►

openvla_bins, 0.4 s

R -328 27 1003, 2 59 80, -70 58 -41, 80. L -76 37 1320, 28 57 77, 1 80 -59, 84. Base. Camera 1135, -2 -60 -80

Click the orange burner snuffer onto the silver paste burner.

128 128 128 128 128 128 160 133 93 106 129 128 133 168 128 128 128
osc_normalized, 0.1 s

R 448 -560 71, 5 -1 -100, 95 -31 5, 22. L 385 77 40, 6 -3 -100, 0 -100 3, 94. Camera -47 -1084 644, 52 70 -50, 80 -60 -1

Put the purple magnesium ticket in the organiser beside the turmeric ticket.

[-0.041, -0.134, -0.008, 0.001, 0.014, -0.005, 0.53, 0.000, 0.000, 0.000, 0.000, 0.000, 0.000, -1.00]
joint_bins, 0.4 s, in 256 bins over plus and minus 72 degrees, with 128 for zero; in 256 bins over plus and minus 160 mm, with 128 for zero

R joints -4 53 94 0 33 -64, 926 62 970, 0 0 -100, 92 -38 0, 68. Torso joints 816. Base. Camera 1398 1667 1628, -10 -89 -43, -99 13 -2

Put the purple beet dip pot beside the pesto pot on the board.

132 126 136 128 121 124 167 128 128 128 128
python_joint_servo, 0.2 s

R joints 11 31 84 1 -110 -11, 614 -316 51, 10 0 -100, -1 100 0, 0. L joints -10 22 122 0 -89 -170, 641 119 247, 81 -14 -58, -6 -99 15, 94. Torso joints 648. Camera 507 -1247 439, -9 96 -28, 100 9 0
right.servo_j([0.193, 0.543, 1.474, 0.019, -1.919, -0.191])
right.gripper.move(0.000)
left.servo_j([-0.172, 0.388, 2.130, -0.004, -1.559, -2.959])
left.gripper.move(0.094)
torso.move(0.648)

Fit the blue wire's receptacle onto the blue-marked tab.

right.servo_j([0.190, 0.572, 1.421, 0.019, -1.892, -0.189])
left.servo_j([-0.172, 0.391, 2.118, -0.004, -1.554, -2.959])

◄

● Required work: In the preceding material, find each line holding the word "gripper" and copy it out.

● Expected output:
right.gripper.move(0.000)
left.gripper.move(0.094)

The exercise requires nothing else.